2010-03-20 17:30:00 | あきんど入門
毎月20日は「あきんど入門」をお届けしています。今日は昨年12月の続きで報徳思想の根幹の一つ「推譲」について考えます。

まず「勤労」を行い、その結果としての消費行動が「分度」という説明をいたしました。収入に見合った生活を送ることを「分度を立てる」と呼びます。そして分度が立ったならば、次の段階として分度の余りを将来のため、そして子孫のために、さらには地域や国のために譲っていく。その譲る行動が「推譲」と呼ばれる思想です。写真の分度袋には「自己・子孫・一族のための推譲」とあり、内訳には預貯金、株式をはじめ事業資金、保険、教育費が入っています。「推譲」は難しいことではなく、日々の消費行動を経て残った財貨を、将来のために準備をすることなのです。

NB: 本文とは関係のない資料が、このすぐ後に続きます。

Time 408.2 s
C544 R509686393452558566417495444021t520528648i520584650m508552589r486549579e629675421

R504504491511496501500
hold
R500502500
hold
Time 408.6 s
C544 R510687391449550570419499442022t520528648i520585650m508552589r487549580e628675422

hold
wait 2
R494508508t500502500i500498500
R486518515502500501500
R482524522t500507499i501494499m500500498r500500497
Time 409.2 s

では、なぜ「推譲」が大切なのでしょうか。二宮尊徳は、「推譲」は人間が励んで得た結果であり、その点では単なる贈与とは違うと言っています。「勤労」「分度」「推譲」というサイクルを維持することに価値があるのだと説いています。
そしてもう一つ、何か事が起きたらこの「推譲」から支出することも説いています。現代では万一の時には借入をして対応することもできます。しかし借入は一時的にはうまく対応できるようで、実際には返済がありますから、返済分が日々の分度に加わることで、長い間収支のバランスを欠くことになります。またインフレ傾向の時は、物価の上昇とともに収入も増え返済も楽になってきますが、現在のようなデフレ局面では、収入が減っても返済の金額は変わらないので、分度への影響はたいへん大きなものになってきます。

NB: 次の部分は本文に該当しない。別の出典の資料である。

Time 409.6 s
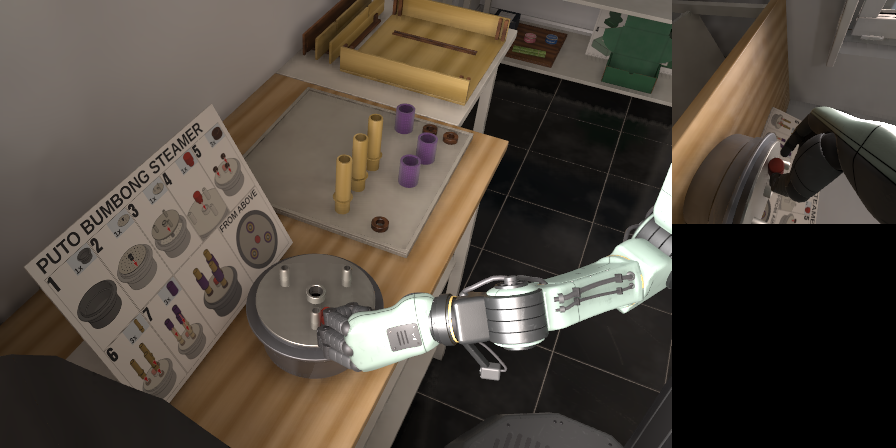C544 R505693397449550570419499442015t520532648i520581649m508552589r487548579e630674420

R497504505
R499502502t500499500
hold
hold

尊徳は飢饉に備えて普段から米を備蓄したり、田畑の改良を行ったりしました。そしていざ飢饉の時には備蓄していた米を放出して、餓死者を出さずにその年を乗り切りました。尊徳は「飢饉の時には雑草を食べればよいというが、飢えはしのげても、その草が原因で必ず病気が蔓延し病死するものがでる。」と説いています。現代に置き換えると、「様々な支援制度によって収支は一時的に凌げても、後々それが必ず尾を引く」ということになるでしょうか。

推譲からどんどん話が膨らみましたが、つまり「景気が良いときに何をするか、何をしてきたか」ということ。・・・本当に身につまされるお話です。

※明日はまた空の話題に戻ります。